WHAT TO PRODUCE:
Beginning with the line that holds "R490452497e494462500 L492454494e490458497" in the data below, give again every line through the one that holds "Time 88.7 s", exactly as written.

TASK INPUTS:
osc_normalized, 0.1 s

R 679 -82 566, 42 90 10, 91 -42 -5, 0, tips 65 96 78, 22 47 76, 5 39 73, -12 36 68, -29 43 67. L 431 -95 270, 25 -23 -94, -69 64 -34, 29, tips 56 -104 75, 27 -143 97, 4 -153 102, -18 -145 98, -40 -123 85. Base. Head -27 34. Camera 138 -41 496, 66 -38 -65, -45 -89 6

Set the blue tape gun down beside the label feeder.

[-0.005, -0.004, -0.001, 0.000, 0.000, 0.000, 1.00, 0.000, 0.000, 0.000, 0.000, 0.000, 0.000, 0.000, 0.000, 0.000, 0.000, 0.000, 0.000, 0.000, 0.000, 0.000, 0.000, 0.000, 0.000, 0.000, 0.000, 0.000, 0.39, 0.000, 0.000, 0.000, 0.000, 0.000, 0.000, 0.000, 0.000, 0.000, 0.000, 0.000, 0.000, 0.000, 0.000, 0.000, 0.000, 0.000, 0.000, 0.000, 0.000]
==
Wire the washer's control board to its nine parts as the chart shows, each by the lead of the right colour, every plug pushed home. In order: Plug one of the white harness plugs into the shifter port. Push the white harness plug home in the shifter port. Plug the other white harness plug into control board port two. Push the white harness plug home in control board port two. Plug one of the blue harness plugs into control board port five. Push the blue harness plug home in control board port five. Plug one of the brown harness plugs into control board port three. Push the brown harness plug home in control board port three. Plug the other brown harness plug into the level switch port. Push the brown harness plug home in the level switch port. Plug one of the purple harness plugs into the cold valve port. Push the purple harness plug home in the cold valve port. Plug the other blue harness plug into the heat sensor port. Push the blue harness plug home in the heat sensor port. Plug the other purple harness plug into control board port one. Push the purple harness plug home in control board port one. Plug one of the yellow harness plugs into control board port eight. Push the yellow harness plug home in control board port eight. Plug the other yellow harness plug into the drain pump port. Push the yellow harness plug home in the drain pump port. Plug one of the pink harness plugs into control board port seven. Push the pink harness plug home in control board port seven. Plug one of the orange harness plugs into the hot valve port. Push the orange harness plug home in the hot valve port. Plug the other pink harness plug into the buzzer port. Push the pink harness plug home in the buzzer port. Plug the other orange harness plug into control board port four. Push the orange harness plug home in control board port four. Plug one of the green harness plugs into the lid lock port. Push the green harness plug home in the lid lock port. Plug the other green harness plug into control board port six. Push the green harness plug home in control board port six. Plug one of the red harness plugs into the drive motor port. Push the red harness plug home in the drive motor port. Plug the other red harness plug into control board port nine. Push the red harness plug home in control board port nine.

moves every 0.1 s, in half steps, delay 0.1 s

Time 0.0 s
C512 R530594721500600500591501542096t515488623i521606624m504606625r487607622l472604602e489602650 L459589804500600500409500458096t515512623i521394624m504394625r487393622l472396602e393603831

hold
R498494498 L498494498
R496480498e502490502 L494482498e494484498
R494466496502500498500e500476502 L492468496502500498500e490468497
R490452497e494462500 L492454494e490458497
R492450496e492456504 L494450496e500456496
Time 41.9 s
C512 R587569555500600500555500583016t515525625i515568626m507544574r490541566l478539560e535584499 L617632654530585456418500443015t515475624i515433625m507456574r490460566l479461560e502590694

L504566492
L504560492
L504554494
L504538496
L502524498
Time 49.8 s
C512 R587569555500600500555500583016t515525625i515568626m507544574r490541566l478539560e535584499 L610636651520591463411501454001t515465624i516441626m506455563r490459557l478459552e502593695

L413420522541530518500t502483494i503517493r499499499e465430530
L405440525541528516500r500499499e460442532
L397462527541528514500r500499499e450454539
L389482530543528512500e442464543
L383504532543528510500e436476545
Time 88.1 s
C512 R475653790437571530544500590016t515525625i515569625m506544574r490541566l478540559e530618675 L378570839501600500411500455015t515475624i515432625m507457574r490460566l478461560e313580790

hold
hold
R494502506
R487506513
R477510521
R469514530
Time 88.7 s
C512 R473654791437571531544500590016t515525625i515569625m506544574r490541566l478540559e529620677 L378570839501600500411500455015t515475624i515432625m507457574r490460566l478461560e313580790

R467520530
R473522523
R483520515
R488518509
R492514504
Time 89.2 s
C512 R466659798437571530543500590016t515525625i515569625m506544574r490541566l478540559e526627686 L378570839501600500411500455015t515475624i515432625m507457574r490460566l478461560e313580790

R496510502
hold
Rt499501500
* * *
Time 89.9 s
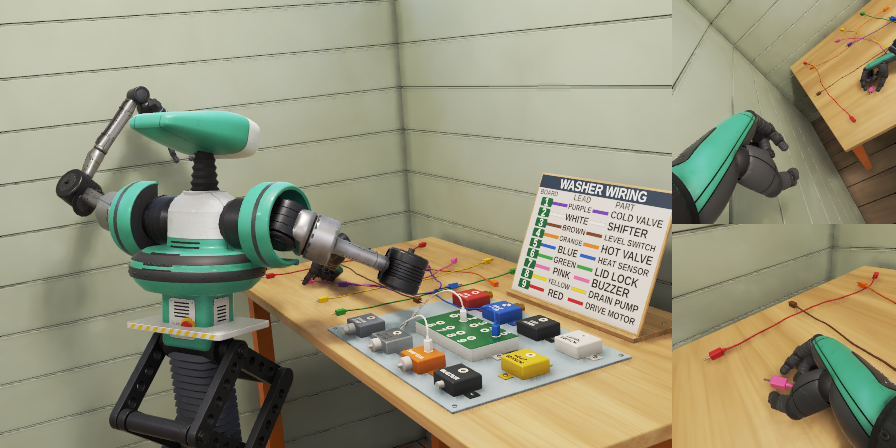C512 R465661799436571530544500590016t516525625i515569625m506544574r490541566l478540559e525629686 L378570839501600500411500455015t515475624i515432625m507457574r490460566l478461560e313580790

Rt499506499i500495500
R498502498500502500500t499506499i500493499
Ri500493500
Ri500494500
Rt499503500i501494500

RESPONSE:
R490452497e494462500 L492454494e490458497
R492450496e492456504 L494450496e500456496
Time 41.9 s
C512 R587569555500600500555500583016t515525625i515568626m507544574r490541566l478539560e535584499 L617632654530585456418500443015t515475624i515433625m507456574r490460566l479461560e502590694

L504566492
L504560492
L504554494
L504538496
L502524498
Time 49.8 s
C512 R587569555500600500555500583016t515525625i515568626m507544574r490541566l478539560e535584499 L610636651520591463411501454001t515465624i516441626m506455563r490459557l478459552e502593695

L413420522541530518500t502483494i503517493r499499499e465430530
L405440525541528516500r500499499e460442532
L397462527541528514500r500499499e450454539
L389482530543528512500e442464543
L383504532543528510500e436476545
Time 88.1 s
C512 R475653790437571530544500590016t515525625i515569625m506544574r490541566l478540559e530618675 L378570839501600500411500455015t515475624i515432625m507457574r490460566l478461560e313580790

hold
hold
R494502506
R487506513
R477510521
R469514530
Time 88.7 s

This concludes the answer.